Yesterday I attended the “Multiple Imputation for missing data: State of the art and new developments”. It definitely lived up to the title. The presenters (James Carpenter, Jonathan Bartlett, Rachael Huhes, Ofer Harel and Shaun Seaman) described in a manner I could easily follow latest developments in this field. I am very interested now in trying out the Chain Imputation, the Full Conditional Spesification (FCS) and the combinations of the Inverse Probablity Weighting and the Chain Imputation approaches. The latter makes a lot of sense to me as it provides a two stage approach to the imputations where the first stage deals with missing records (completely or mostly - my language) and the second with partially missing records.
The discussion really brought home to me the importance of understanding the mechanism of ‘missingness’. Yes we all learnt that at university but it does not harm to be reminded. It is not just mastering the technology to get it to run the imputation (sas has a node in EM and proc MI) but also really really understand what you are doing. That would be achived by talking to the people who gathered the information and investigating the reasons for missing information and assumptions that could (should) be made.

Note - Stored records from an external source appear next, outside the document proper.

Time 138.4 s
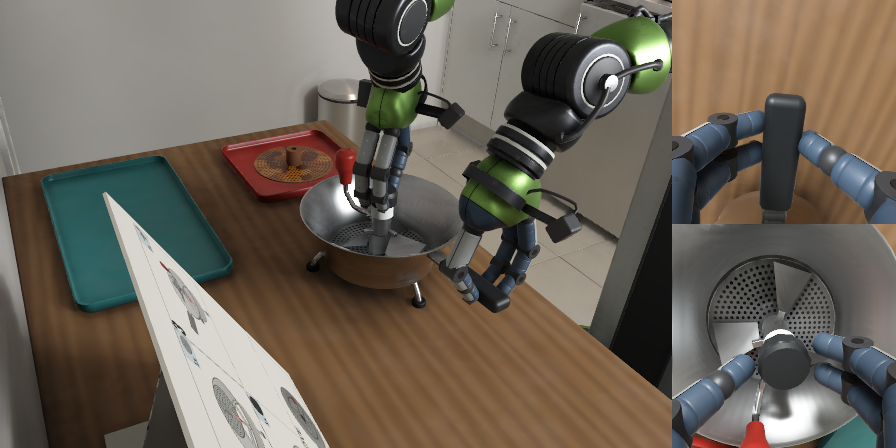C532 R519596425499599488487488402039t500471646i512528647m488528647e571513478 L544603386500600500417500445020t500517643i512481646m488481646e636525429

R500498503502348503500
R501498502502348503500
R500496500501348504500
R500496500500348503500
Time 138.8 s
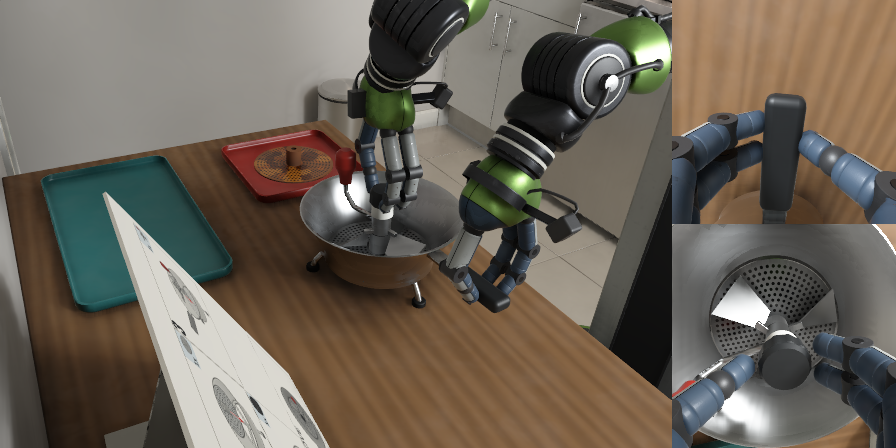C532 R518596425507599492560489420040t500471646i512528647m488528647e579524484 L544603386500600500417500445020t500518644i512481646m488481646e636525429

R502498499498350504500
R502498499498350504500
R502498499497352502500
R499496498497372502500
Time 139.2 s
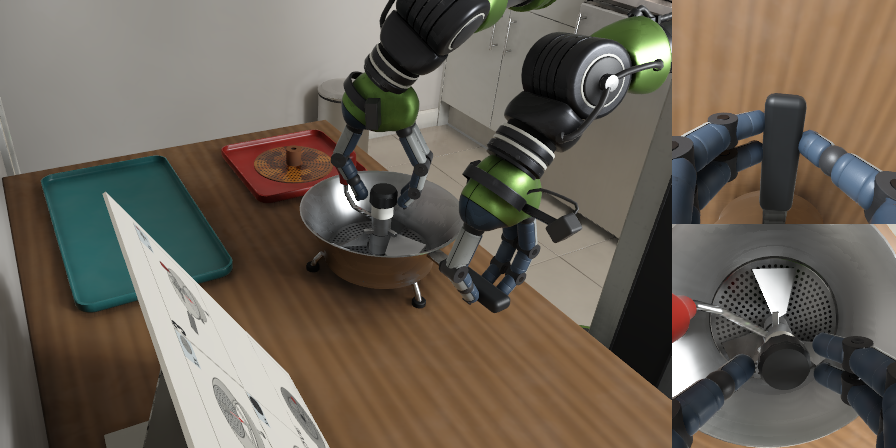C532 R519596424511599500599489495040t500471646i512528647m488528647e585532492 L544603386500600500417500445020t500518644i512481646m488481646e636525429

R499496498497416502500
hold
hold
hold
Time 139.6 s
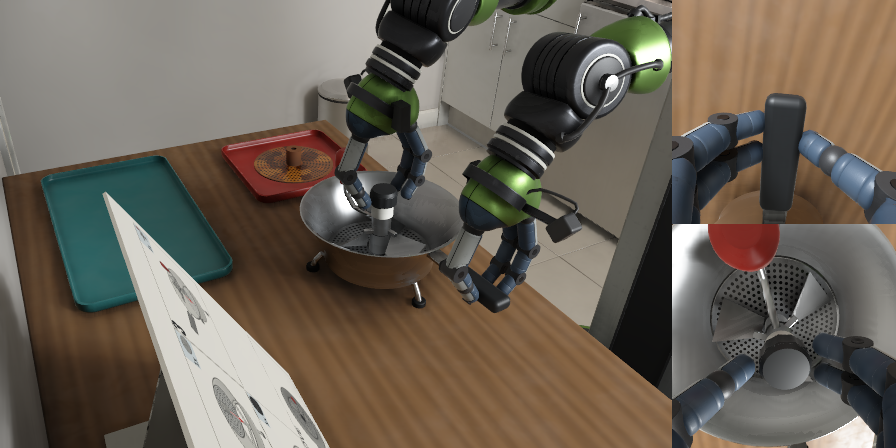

One of the key questions asked by the audience was whether there was a measure or a methodology to indicate how useful the imputation was and whether it was required in the first place. You guessed it – there is not. The key consideration is not missing data but missing information (Ofer Harel had an interesting approach to get closer to this ). For example if the missing information is missing completely at random the full records contain all the information about the correlations then there is not need to impute. Using the percent of missing data is not indicative either: for example when analysing a rare event the 0.5% missing obs might be just those that hold the key to understanding.